As a small boy, he was "bowled over" by the images of people in The Geographical Society magazine. Just before the modern world changed their lives forever, Wilfred Thesiger went into the sands to meet them.

"His adventures as an explorer and soldier in the legendary tradition of Sir Richard Burton and TE Lawrence are recorded in his books Arabian Sands (1959), The Marsh Arabs (1964) and The Last Nomad (1980)." (RZ Shephard, Time Magazine) His "bone-dry" words and stunning photographs make a lasting impression.

Thesiger fought in Africa with the SAS during the Second World War. After the war, he spent five years with the Bedouin. His books describe the savagery, hospitality and nobility which marked his encounters in the desert.

On the staff of the British district commission in the Sudan, he was regularly called on to protect villagers from cattle-killing lions, and shot more than 70, an achievement he came to deplore in the changed world of his nineties.

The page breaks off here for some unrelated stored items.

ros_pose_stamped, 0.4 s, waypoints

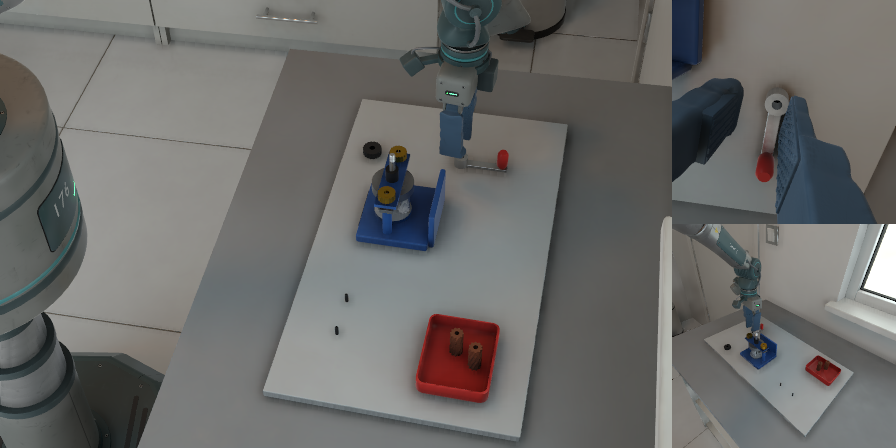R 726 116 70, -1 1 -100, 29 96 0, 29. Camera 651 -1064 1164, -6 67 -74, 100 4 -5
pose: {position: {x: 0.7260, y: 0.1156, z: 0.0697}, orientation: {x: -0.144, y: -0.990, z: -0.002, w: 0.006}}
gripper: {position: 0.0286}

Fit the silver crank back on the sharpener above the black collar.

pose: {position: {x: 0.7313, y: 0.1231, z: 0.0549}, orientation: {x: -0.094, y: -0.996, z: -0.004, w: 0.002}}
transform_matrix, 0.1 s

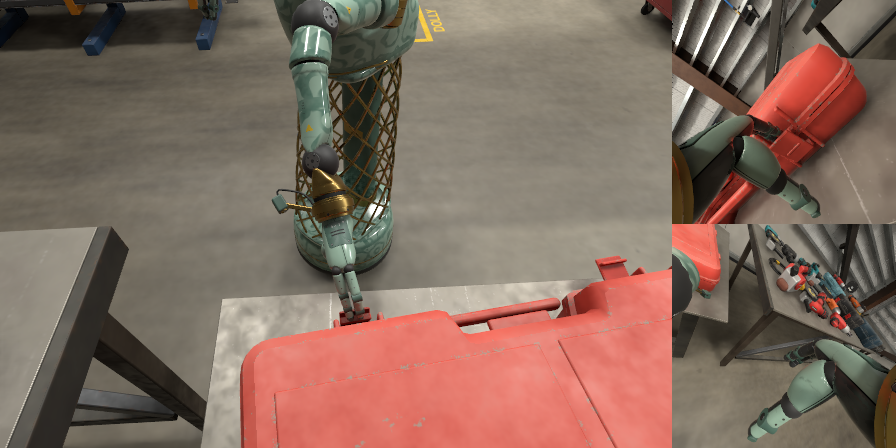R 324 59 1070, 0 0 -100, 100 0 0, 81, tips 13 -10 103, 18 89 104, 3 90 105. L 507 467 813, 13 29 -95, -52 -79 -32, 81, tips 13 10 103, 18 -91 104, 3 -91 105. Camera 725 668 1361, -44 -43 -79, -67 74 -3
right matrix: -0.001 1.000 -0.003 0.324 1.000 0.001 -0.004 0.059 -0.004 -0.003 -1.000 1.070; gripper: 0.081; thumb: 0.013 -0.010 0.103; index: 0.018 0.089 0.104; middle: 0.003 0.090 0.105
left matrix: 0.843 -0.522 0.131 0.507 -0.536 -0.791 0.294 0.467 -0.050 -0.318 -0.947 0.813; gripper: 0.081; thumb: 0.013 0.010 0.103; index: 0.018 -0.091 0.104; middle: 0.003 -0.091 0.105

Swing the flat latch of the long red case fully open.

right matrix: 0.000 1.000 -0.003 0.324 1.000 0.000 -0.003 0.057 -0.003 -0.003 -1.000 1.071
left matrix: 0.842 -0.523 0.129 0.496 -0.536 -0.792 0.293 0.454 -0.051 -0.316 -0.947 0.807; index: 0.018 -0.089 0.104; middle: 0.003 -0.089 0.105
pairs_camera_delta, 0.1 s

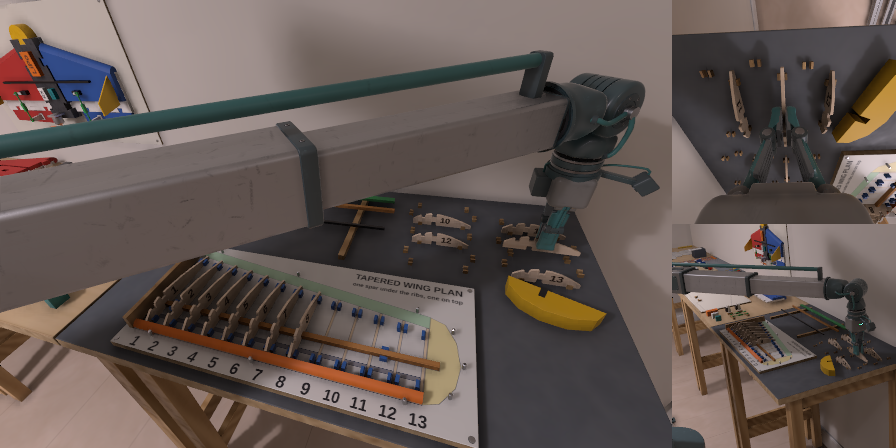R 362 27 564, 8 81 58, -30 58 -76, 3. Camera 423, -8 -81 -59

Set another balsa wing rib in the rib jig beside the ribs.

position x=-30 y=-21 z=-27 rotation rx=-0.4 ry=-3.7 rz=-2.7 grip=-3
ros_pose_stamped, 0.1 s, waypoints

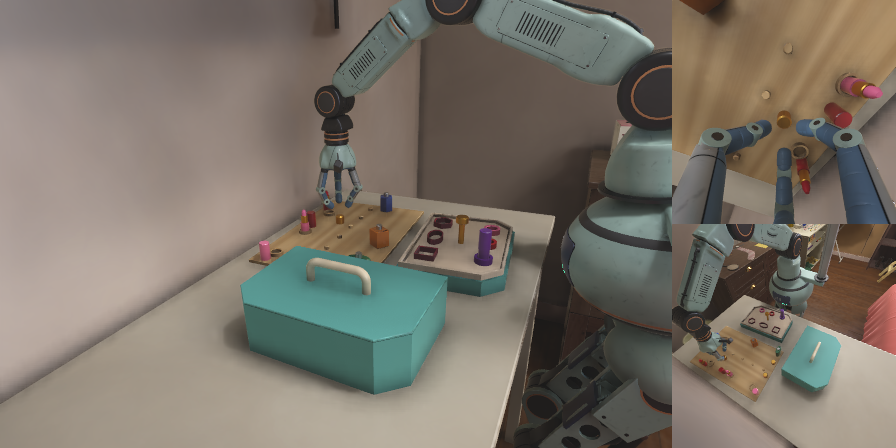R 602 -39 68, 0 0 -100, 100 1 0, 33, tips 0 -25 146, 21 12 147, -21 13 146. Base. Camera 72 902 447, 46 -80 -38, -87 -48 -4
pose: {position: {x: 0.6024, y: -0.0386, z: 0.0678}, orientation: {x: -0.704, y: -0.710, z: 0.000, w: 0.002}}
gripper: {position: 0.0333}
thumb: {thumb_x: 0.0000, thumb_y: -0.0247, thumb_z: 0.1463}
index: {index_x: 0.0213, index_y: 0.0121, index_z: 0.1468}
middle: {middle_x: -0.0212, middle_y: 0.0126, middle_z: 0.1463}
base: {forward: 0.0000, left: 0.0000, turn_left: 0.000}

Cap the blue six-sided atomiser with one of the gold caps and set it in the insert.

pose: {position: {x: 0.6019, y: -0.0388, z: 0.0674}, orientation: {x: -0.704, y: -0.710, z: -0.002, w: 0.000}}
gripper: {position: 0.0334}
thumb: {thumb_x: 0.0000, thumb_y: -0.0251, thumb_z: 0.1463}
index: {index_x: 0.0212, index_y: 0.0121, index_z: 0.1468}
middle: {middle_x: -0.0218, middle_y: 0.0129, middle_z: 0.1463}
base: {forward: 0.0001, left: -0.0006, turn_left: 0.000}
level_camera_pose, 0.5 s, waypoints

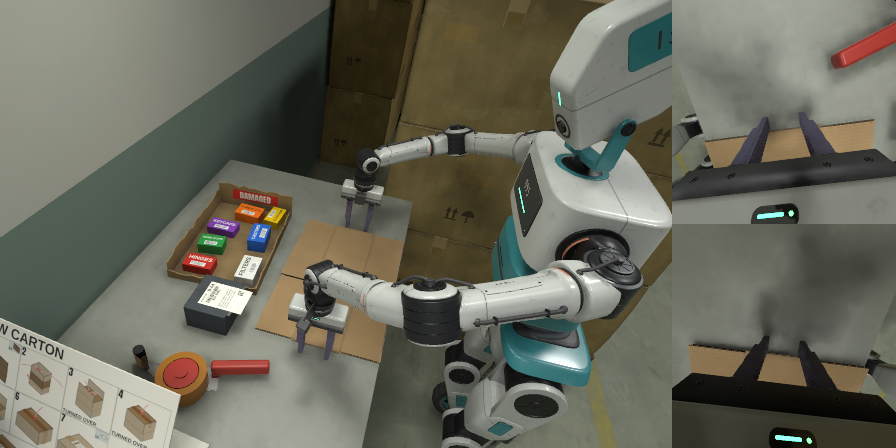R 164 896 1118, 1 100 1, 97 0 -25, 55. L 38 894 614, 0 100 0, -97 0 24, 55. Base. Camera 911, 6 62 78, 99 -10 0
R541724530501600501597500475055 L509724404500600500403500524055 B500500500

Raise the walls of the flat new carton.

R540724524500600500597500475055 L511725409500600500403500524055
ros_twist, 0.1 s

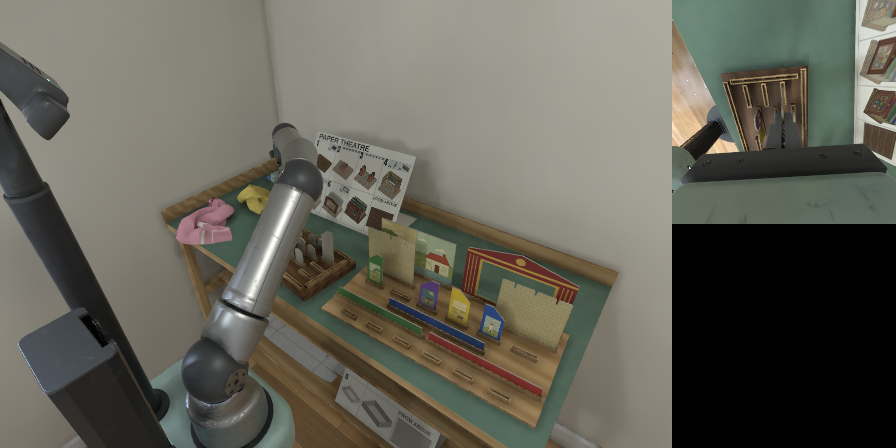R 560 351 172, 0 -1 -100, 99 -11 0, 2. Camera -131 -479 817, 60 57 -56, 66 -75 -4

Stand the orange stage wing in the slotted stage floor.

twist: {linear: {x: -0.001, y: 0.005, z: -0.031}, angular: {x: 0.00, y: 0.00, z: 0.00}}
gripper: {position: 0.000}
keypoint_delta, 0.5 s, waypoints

"He settled finally among the Samburu, whose graceful build and movement he admired and photographed. He built a wooden house with the help of young men whom he adopted as sons and hoped to end his days among them as his family. They all died before him and he came reluctantly back to England."

He was welcomed back to the Travellers, his club in London.

Before he died in 2003, he published his last book, A Vanished World.

Brits reached many ancient worlds before they vanished, and documented them.